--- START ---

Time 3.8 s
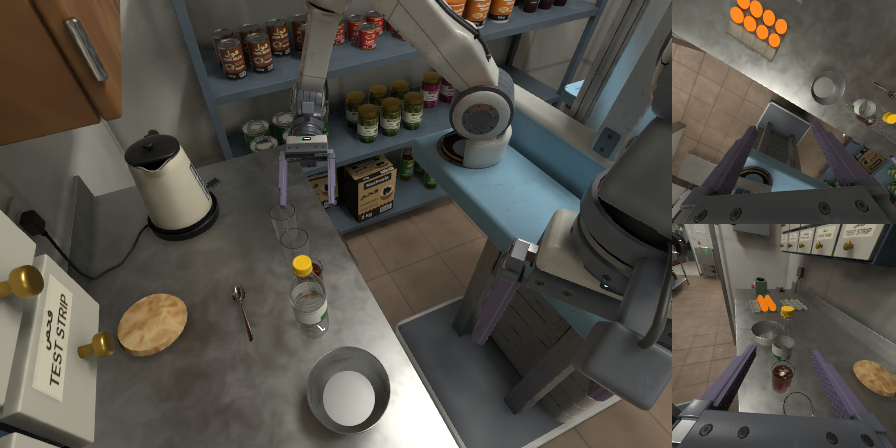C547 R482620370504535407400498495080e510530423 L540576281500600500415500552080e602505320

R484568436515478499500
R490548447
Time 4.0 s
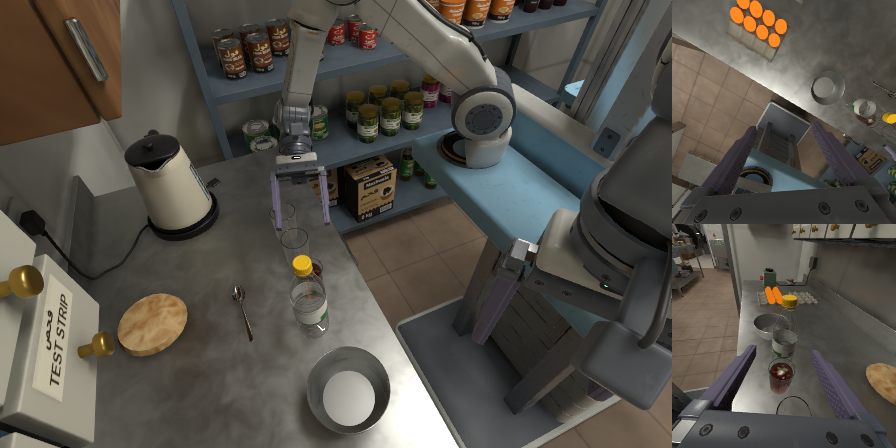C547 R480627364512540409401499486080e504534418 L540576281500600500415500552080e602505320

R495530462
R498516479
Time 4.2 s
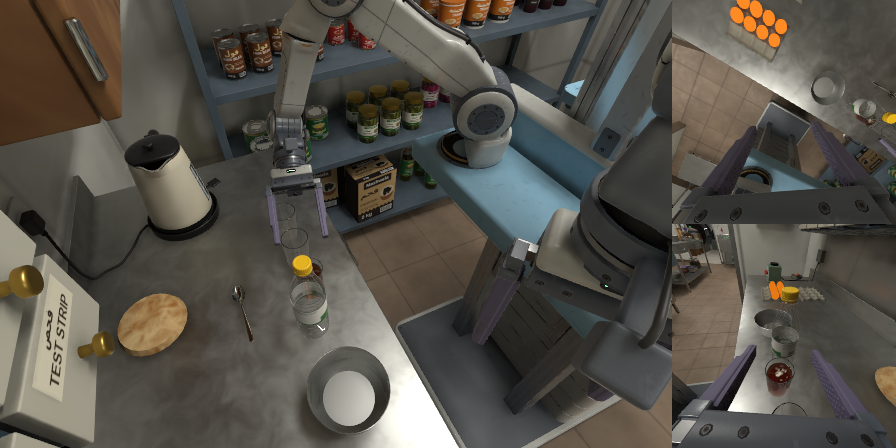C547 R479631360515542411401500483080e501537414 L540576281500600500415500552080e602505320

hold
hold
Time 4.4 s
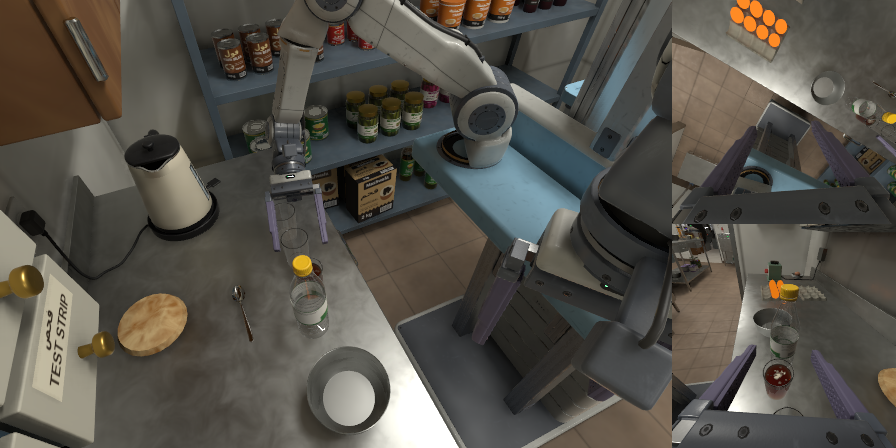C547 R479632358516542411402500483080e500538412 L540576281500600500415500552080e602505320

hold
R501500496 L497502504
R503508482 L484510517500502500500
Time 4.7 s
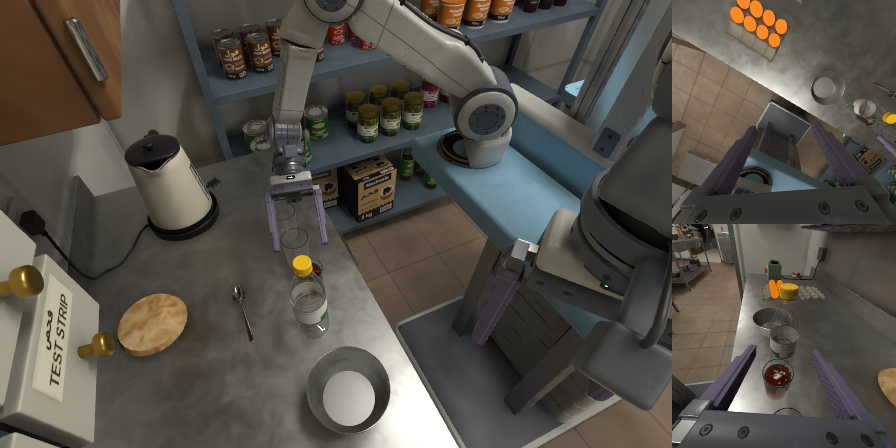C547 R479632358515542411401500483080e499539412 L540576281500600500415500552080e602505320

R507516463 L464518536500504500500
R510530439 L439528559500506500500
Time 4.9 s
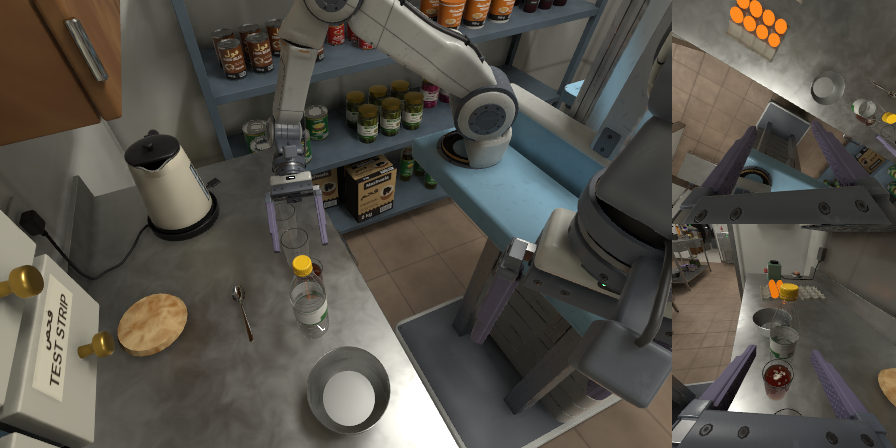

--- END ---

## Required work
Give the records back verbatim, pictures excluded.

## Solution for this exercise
Time 3.8 s
C547 R482620370504535407400498495080e510530423 L540576281500600500415500552080e602505320

R484568436515478499500
R490548447
Time 4.0 s
C547 R480627364512540409401499486080e504534418 L540576281500600500415500552080e602505320

R495530462
R498516479
Time 4.2 s
C547 R479631360515542411401500483080e501537414 L540576281500600500415500552080e602505320

hold
hold
Time 4.4 s
C547 R479632358516542411402500483080e500538412 L540576281500600500415500552080e602505320

hold
R501500496 L497502504
R503508482 L484510517500502500500
Time 4.7 s
C547 R479632358515542411401500483080e499539412 L540576281500600500415500552080e602505320

R507516463 L464518536500504500500
R510530439 L439528559500506500500
Time 4.9 s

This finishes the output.